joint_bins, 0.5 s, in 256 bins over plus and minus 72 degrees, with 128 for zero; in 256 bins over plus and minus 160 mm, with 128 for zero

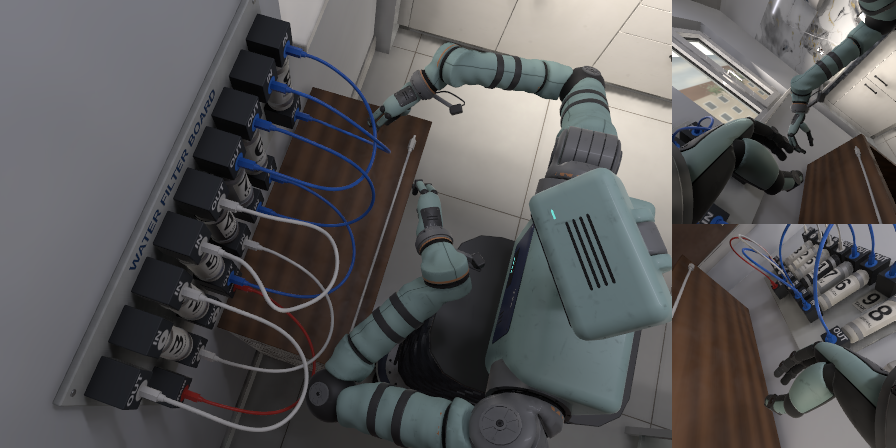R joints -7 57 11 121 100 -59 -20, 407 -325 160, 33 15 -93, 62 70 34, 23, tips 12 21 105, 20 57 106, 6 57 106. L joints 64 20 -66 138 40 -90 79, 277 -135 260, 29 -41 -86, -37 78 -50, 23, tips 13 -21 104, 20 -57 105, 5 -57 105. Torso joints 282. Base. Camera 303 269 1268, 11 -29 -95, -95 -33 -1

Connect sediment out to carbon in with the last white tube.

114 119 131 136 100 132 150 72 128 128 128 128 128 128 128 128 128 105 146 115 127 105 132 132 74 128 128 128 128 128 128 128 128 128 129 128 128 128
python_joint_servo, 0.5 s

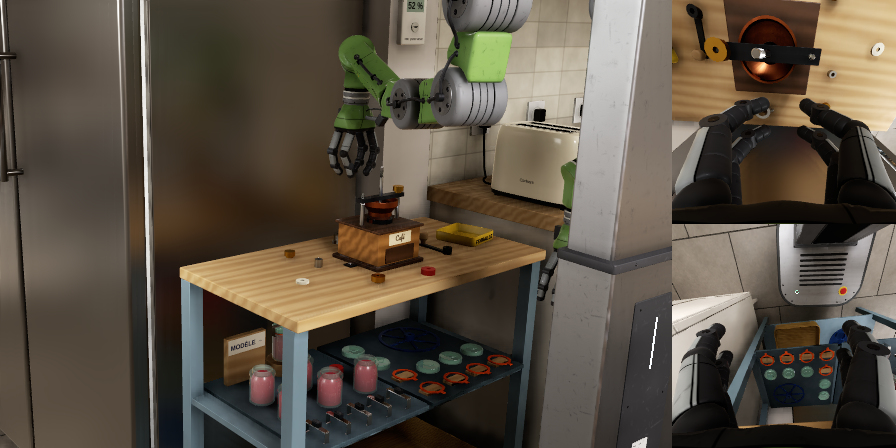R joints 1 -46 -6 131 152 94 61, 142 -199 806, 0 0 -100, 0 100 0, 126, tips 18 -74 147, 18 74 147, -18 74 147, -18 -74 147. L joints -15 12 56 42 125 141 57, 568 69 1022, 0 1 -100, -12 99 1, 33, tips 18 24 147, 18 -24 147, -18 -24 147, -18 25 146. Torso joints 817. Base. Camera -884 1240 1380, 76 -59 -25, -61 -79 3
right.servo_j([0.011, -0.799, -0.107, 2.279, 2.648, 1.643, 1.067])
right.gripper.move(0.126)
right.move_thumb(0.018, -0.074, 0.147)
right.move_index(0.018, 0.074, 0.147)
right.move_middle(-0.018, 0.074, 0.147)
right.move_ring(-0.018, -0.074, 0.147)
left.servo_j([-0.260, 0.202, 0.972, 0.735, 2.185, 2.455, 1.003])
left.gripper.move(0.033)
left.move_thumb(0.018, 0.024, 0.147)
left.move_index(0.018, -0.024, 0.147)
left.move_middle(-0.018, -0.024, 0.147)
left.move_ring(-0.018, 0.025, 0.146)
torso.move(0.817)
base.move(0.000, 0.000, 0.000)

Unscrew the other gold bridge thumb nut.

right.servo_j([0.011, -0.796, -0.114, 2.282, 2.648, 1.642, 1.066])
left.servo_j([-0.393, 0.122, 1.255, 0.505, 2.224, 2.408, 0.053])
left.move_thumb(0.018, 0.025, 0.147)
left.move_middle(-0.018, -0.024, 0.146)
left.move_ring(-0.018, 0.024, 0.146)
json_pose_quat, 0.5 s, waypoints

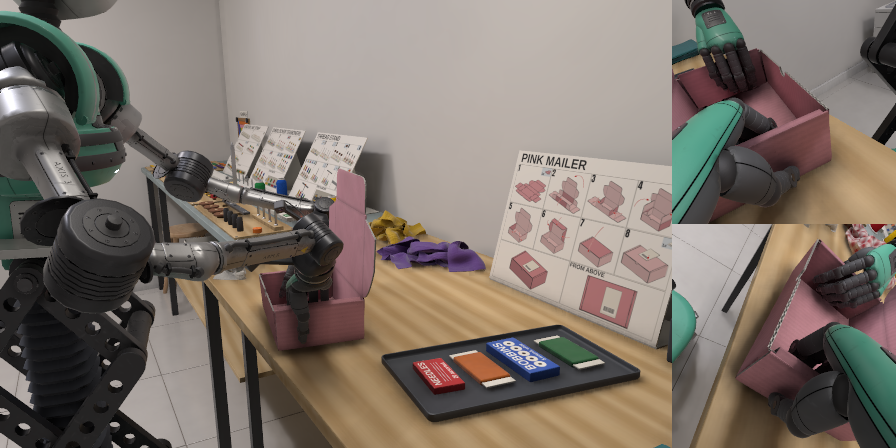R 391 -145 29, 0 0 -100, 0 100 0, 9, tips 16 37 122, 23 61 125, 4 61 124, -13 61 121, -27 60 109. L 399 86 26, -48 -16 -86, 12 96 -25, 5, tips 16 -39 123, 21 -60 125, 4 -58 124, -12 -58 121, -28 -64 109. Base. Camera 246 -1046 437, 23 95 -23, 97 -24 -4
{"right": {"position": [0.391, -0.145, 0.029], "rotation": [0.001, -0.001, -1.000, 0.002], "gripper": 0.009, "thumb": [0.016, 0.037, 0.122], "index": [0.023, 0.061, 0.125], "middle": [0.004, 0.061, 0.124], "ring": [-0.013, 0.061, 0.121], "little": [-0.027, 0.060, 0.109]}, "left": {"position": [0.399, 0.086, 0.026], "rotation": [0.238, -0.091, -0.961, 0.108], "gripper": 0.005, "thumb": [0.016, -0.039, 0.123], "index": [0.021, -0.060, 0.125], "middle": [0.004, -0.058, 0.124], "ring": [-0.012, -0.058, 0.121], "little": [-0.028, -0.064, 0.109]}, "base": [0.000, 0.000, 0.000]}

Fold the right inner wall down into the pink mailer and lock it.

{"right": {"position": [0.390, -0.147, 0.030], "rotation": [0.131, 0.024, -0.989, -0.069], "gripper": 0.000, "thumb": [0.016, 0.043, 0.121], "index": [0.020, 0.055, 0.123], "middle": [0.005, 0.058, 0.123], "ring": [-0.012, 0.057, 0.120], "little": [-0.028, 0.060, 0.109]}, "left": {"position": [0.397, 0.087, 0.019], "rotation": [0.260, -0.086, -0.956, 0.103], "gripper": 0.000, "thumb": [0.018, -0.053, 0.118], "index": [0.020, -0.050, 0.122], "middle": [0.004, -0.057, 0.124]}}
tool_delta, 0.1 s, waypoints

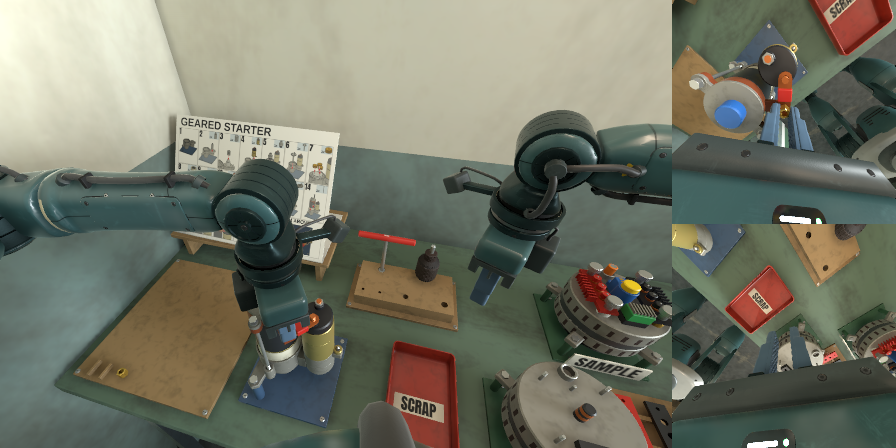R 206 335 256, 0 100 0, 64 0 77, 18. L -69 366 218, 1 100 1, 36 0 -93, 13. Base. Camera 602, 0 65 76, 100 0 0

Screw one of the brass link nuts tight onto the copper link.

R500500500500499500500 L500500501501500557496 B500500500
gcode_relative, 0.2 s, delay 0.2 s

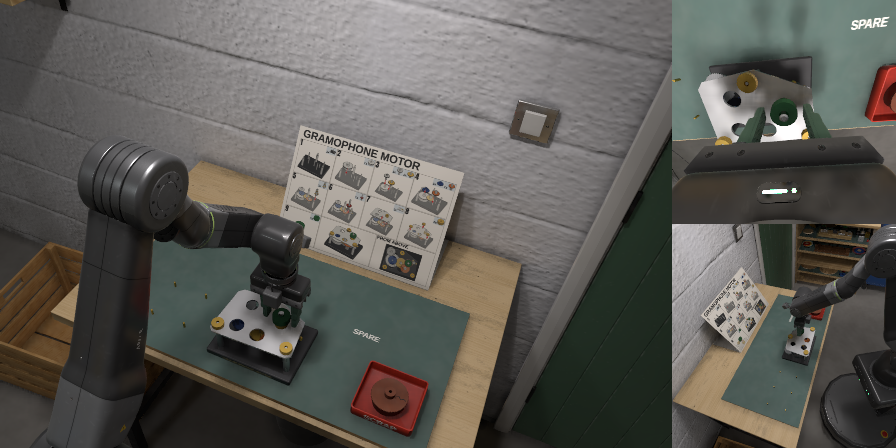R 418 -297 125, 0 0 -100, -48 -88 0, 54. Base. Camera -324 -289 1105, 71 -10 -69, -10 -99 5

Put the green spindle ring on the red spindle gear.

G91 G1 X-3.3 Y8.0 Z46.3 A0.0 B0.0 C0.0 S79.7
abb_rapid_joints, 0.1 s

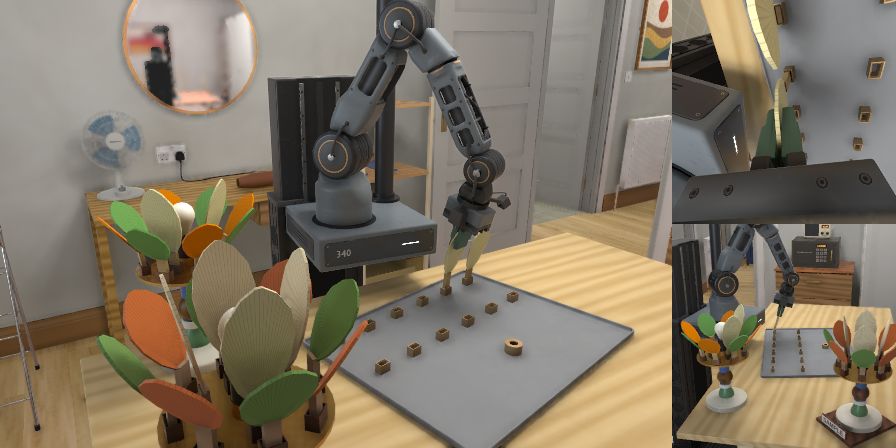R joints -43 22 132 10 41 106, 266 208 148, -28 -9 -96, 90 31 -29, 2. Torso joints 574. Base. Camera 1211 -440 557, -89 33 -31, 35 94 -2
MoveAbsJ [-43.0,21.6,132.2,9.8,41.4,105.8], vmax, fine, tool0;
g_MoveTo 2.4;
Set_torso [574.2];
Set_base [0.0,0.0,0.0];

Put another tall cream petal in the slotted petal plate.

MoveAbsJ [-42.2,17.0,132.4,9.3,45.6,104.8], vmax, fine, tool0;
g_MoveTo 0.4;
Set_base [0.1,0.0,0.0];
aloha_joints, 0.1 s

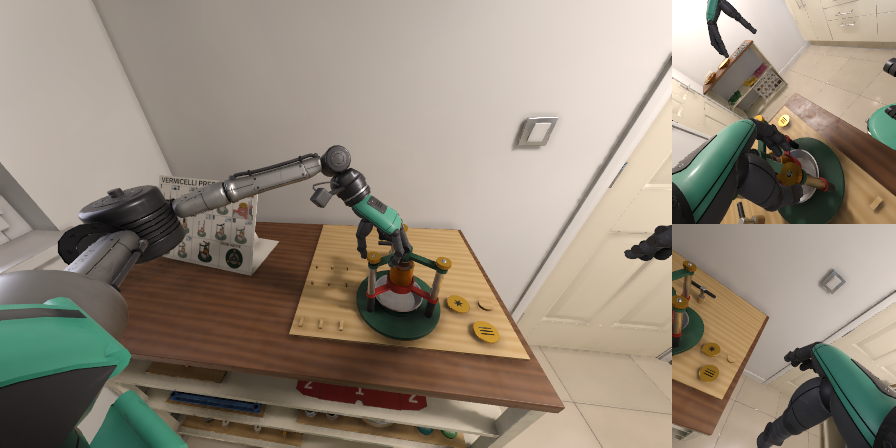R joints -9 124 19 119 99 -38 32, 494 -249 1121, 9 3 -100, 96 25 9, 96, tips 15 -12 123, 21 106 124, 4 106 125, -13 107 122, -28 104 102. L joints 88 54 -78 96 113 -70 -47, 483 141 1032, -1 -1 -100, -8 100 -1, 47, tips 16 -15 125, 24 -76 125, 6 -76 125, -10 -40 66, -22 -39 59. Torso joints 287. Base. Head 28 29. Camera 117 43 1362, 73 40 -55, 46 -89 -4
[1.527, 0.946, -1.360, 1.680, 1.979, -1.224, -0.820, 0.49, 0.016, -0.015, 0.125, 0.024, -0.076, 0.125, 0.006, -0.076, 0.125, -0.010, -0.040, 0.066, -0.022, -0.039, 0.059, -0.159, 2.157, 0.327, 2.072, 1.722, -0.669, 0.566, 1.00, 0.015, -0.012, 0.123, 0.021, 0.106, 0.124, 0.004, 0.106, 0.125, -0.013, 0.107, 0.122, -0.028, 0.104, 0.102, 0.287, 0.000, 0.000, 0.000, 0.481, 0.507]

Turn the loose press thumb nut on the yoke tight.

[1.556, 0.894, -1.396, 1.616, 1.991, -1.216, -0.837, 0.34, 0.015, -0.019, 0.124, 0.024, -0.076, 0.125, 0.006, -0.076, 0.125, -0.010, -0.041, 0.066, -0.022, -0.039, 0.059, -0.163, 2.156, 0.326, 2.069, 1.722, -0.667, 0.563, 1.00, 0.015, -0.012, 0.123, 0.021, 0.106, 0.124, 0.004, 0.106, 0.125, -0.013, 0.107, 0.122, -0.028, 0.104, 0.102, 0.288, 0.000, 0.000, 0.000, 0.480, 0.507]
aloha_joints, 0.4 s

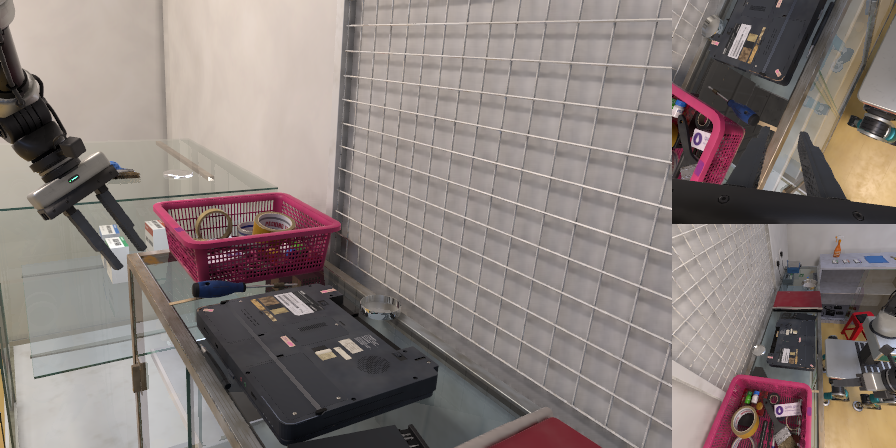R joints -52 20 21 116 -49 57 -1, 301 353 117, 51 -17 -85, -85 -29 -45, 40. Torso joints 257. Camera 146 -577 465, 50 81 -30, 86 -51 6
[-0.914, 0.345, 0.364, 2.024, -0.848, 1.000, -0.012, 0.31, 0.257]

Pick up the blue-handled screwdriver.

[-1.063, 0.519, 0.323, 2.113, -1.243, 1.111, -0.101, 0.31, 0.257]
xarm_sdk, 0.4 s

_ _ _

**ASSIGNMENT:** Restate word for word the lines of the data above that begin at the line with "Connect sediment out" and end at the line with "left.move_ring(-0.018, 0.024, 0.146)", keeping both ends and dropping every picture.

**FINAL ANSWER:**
Connect sediment out to carbon in with the last white tube.

114 119 131 136 100 132 150 72 128 128 128 128 128 128 128 128 128 105 146 115 127 105 132 132 74 128 128 128 128 128 128 128 128 128 129 128 128 128
python_joint_servo, 0.5 s

R joints 1 -46 -6 131 152 94 61, 142 -199 806, 0 0 -100, 0 100 0, 126, tips 18 -74 147, 18 74 147, -18 74 147, -18 -74 147. L joints -15 12 56 42 125 141 57, 568 69 1022, 0 1 -100, -12 99 1, 33, tips 18 24 147, 18 -24 147, -18 -24 147, -18 25 146. Torso joints 817. Base. Camera -884 1240 1380, 76 -59 -25, -61 -79 3
right.servo_j([0.011, -0.799, -0.107, 2.279, 2.648, 1.643, 1.067])
right.gripper.move(0.126)
right.move_thumb(0.018, -0.074, 0.147)
right.move_index(0.018, 0.074, 0.147)
right.move_middle(-0.018, 0.074, 0.147)
right.move_ring(-0.018, -0.074, 0.147)
left.servo_j([-0.260, 0.202, 0.972, 0.735, 2.185, 2.455, 1.003])
left.gripper.move(0.033)
left.move_thumb(0.018, 0.024, 0.147)
left.move_index(0.018, -0.024, 0.147)
left.move_middle(-0.018, -0.024, 0.147)
left.move_ring(-0.018, 0.025, 0.146)
torso.move(0.817)
base.move(0.000, 0.000, 0.000)

Unscrew the other gold bridge thumb nut.

right.servo_j([0.011, -0.796, -0.114, 2.282, 2.648, 1.642, 1.066])
left.servo_j([-0.393, 0.122, 1.255, 0.505, 2.224, 2.408, 0.053])
left.move_thumb(0.018, 0.025, 0.147)
left.move_middle(-0.018, -0.024, 0.146)
left.move_ring(-0.018, 0.024, 0.146)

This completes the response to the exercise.